Qué es y quién lo paga

El impuesto sobre sucesiones y donaciones grava lo que recibes al heredar. Lo paga quien hereda (cada heredero por su parte), no la herencia en bloque, y es un impuesto cedido a las comunidades autónomas: la ley estatal marca la base, pero cada comunidad decide sus reducciones y bonificaciones. Por eso una misma herencia puede costar muy distinto en Madrid, en Asturias o en Cataluña. Cualquier cifra que leas fuera de la normativa de tu comunidad es orientativa.

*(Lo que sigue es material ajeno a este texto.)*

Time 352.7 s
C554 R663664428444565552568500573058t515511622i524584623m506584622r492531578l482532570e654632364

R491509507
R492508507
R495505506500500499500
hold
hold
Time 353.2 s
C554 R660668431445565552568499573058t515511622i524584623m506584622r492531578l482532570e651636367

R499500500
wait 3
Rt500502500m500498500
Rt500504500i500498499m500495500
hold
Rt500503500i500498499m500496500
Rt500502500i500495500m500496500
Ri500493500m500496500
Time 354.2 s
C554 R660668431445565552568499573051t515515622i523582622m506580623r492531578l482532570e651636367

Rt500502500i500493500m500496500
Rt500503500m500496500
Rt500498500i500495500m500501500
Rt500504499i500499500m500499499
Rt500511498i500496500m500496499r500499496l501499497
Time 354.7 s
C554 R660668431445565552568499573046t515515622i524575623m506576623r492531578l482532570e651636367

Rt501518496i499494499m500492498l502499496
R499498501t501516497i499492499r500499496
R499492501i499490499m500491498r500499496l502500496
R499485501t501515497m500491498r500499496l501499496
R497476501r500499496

Los grupos de parentesco: la variable que más pesa

El trato fiscal depende sobre todo de tu relación con el fallecido. La ley agrupa a los herederos en cuatro grupos:

  • Grupo I: descendientes (hijos, nietos) menores de 21 años. Son los más protegidos.
  • Grupo II: descendientes de 21 años o más, cónyuge y ascendientes (padres, abuelos).
  • Grupo III: hermanos, tíos y sobrinos, y ascendientes o descendientes por afinidad.
  • Grupo IV: primos, parientes más lejanos y personas sin parentesco. Es el grupo con menos ventajas.

Las mayores reducciones y bonificaciones se concentran en los grupos I y II. Para el grupo III, y sobre todo el IV, el impuesto puede ser elevado, aunque algunas comunidades han empezado a mejorar su trato en los últimos años.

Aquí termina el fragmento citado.